4. 150 or 220 grit sand paper.
5. Blade plugs. However many you need. They come with the reflecting disc pre installed on them.
http://www.ultrasabers.com/product-p/parts-rtipheavy.htm6. Hot glue and gun.
7. CLEAR E-6000.
8. Scissors, and something to cut the polycarbonate with. I used a serrated blade on a leatherman.
9. Sharpie.
10. Tissue paper and a dry cloth.
11. Measuring tape.
12. Time, and lots and lots of patience.
INSTRUCTIONS1. Peel the sticker off your dowel rod and sand off the remnants. Then wipe it down to get the wood dust off.
2. Using the measuring tape, measure how long you want the blade from the emitter. Then find out how much of the blade sits in the hilt and add that to your measurement. Do this for all the blades you're making, in the case of the flamberge, 3.
3. With the sharpie, transfer this to your tube and then cut. It may be best to have someone help you cut if you're using a knife by keeping it against a steady perpendicular surface and rolling it against it.

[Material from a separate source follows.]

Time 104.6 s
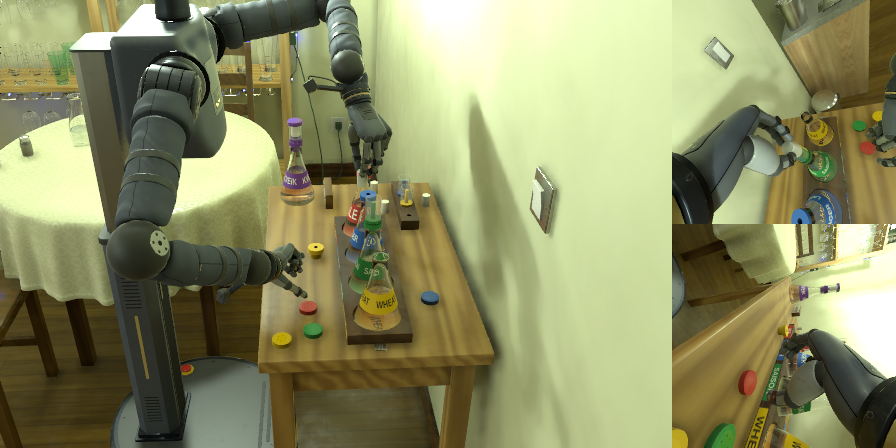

4. Sand the tubes. First up and down the blade vertically, then around the blade horizontally. This gives the blade that frosted look because I couldn't find frosted polycarbonate, if you can find it more power to you. This takes up the most time and your arms will get tired beyond all belief because you need it to be as uniform as possible and cannot have any transparent areas. Change sand paper often because you'll put melted bits of dust on it and it's hard to get off. Also clean off and burrs from cutting the blade.
5. Wipe down the blade with a dry cloth. NOT WET. A wet cloth will leave water marks that will make the blade look weird when it's lit.
6. Put in the blade plugs, but DO NOT glue them in yet. This is a good point to test out the length of the blade in the hilt and to turn it on just to see how it looks.
7. Get as clear a surface as possible on carpet to lay down the cellophane. This is likely not possible so watch for hairs and dusts later.
8. Using the dowel rod in the tube of cellophane and holding the edge of the cellophane firm but not enough to crease it, roll the cellophane to the side to a length just a little longer than you're blade. When laying down it should look kind of like how the toilet paper roll goes over, not under. This keeps it from rolling back onto itself since the cellophane lays flat this way.
9. Cut the cellophane. You won't be able to see what you're doing because of how near invisible it is.
10. Using the dowel rod placed in the center of the edge of your cellophane roll the cellophane perpendicular to the way you unrolled it earlier. This is difficult since the edges hang off the ends of the dowl. DO NOT try and get it tight with the first wrap around, you will just frustrate yourself and get angry. To make the roll smaller than the inner diameter of your tube keep rolling it against the carpet to make it roll down kind of like rolling paper against a table to make it tight. REMEMBER to watch for hairs and dirt as you roll and clean them as you go.
11. Carefully slide the cellophane into the blade along the floor, then let the dowel fall out. Use your pinky to unroll the cellophane to the edges.
12. Go into a dark room and test the blade. I found that 2 layers of cellophane worked best, but this is to your preference so you may need to repeat steps 8-11.
13. When you have your cellophane to the preferred thickness use your pinky again to tighten the roll and pull it out just a little to cut it and push it back in so none of the cellophane pokes out of the end.
14. With the hot glue gun, secure the cellophane to the blade.
15. Using the edge of your scissors pop the blade plug out.
16. Draw a small bead of E-6000 around the inside edge of the blade.
17. Place the blade plug back in whilst trying to turn it. This will ensure a better seal and more contact for the glue.
18. In the case of the flamberge, mark on the new blade where the bottom of the emitter ring is supposed to be and place it there. If you're working with a normal saber, Just secure it and have fun.